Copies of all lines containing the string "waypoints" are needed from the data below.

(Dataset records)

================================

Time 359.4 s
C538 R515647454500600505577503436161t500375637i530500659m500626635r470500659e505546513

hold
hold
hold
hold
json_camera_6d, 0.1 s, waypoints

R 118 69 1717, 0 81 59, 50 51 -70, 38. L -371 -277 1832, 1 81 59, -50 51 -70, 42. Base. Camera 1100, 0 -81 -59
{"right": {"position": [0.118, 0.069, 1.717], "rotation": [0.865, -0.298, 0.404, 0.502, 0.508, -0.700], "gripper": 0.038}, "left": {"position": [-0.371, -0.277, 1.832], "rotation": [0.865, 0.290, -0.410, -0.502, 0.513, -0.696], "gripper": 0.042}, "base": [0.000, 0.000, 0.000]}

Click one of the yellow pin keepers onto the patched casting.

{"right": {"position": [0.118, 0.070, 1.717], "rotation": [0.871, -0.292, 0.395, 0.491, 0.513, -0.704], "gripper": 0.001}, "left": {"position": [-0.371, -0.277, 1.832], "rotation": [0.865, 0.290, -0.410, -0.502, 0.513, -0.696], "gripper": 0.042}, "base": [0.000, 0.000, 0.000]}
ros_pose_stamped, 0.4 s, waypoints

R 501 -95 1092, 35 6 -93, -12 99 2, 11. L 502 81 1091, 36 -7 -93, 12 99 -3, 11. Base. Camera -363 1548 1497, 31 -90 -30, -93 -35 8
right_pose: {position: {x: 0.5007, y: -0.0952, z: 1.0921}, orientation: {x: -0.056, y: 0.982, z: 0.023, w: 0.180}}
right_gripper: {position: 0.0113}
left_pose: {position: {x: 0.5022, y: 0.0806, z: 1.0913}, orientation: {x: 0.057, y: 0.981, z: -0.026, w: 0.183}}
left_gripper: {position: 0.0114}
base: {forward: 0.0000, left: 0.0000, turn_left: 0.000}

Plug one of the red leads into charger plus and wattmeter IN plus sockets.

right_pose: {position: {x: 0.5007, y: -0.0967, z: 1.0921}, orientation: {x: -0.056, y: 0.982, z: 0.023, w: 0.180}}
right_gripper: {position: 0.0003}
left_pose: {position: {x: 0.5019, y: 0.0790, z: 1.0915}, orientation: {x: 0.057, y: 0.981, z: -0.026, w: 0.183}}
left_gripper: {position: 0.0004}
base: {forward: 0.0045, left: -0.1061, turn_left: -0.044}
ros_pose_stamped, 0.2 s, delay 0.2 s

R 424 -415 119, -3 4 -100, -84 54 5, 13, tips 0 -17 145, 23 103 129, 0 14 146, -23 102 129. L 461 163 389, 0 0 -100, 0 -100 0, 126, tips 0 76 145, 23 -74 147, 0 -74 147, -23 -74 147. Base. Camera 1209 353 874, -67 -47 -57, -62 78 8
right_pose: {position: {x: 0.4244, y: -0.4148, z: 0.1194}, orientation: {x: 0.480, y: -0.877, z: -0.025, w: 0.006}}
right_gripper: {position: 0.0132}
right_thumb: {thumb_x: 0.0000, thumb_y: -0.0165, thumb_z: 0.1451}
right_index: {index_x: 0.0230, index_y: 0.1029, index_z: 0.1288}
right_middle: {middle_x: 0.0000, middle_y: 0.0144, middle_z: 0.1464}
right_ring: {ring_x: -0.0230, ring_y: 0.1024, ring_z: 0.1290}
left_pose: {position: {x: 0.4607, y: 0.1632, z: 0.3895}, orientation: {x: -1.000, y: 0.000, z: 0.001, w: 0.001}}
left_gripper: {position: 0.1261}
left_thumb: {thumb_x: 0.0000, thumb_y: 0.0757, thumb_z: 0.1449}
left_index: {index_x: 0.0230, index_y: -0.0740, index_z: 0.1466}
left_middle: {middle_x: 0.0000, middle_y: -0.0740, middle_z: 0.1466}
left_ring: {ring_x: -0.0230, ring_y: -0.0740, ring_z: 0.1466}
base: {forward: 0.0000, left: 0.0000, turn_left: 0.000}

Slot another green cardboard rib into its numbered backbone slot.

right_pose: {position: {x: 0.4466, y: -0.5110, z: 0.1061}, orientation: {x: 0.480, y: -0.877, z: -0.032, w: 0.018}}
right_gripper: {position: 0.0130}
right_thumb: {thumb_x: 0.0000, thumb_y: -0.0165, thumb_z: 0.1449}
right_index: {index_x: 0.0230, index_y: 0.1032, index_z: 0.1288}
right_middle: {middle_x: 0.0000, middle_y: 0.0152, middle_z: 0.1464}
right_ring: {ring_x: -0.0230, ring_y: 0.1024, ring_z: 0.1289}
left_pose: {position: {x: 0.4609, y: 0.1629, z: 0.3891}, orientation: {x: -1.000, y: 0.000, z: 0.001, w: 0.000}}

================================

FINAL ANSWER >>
json_camera_6d, 0.1 s, waypoints
ros_pose_stamped, 0.4 s, waypoints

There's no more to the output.